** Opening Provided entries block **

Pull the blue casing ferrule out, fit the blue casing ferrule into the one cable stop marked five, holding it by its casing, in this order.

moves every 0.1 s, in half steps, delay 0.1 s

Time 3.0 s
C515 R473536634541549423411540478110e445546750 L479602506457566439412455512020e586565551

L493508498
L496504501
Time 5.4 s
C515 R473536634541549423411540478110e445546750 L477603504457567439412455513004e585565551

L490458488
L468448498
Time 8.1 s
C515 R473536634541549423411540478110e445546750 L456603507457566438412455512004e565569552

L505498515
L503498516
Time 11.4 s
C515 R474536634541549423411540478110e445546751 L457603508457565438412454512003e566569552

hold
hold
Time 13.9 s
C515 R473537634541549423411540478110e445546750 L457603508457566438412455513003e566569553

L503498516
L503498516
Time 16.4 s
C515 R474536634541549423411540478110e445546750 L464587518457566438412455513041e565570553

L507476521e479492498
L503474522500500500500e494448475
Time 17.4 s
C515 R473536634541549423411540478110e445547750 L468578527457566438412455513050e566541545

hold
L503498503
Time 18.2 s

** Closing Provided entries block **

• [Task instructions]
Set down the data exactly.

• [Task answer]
Pull the blue casing ferrule out, fit the blue casing ferrule into the one cable stop marked five, holding it by its casing, in this order.

moves every 0.1 s, in half steps, delay 0.1 s

Time 3.0 s
C515 R473536634541549423411540478110e445546750 L479602506457566439412455512020e586565551

L493508498
L496504501
Time 5.4 s
C515 R473536634541549423411540478110e445546750 L477603504457567439412455513004e585565551

L490458488
L468448498
Time 8.1 s
C515 R473536634541549423411540478110e445546750 L456603507457566438412455512004e565569552

L505498515
L503498516
Time 11.4 s
C515 R474536634541549423411540478110e445546751 L457603508457565438412454512003e566569552

hold
hold
Time 13.9 s
C515 R473537634541549423411540478110e445546750 L457603508457566438412455513003e566569553

L503498516
L503498516
Time 16.4 s
C515 R474536634541549423411540478110e445546750 L464587518457566438412455513041e565570553

L507476521e479492498
L503474522500500500500e494448475
Time 17.4 s
C515 R473536634541549423411540478110e445547750 L468578527457566438412455513050e566541545

hold
L503498503
Time 18.2 s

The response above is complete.